1 1/2 pounds russet potatoes (2 large potatoes), peeled and cut into chunks
1 teaspoon salt
4 tablespoons butter, cut into chunks
1/4-1/3 cup milk
1 (4 ounce) can diced mild green chiles, drained
1 cup shredded reduced-fat cheddar cheese, divided use
Garlic salt and freshly ground black pepper, to taste
3 cloves garlic, finely chopped
1 (1 1/4 ounce) package taco seasoning
1 1/2 cups salsa (hot, medium or mild depending on preference)
1 (15 1/2 ounce) can black beans, drained and rinsed
Avocado & Tomato Topping
2 Roma tomatoes, diced
1 large avocado, diced
1/4 cup fresh cilantro, chopped
Juice of 1/2 lime
Salt and pepper to taste
Heat oven to 350 degrees F.
Place potatoes in a large saucepan and cover with 1-inch water. Stir in
1 teaspoon salt and bring to a boil over HIGH heat. Reduce heat to a simmer,
cover and cook until potatoes are tender when pierced with a fork.

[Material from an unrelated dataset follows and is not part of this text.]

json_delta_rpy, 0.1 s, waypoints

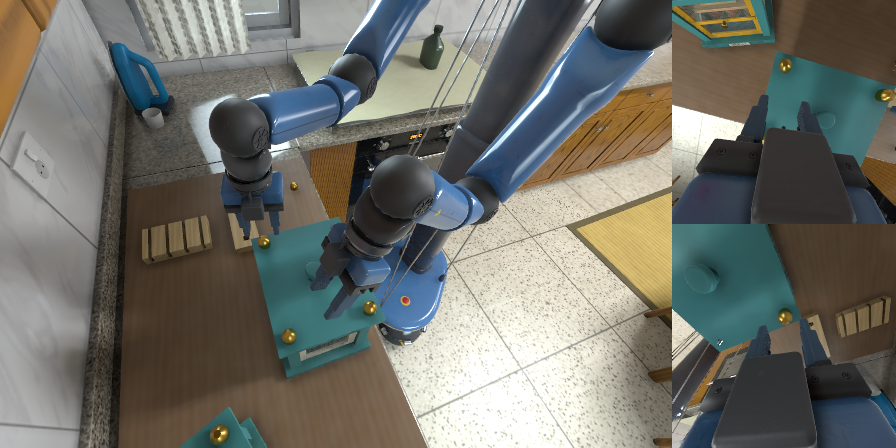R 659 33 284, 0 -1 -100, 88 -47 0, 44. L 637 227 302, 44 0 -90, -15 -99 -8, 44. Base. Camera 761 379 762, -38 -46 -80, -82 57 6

While potatoes are cooking, heat a separate large non-stick skillet over
MEDIUM heat until hot. Add ground beef and cook for 8-10 minutes, breaking
beef into small crumbles and stirring occasionally.
Add garlic and continue cooking for 1 minute.
Drain, sprinkle in the taco seasoning, add salsa and stir to combine.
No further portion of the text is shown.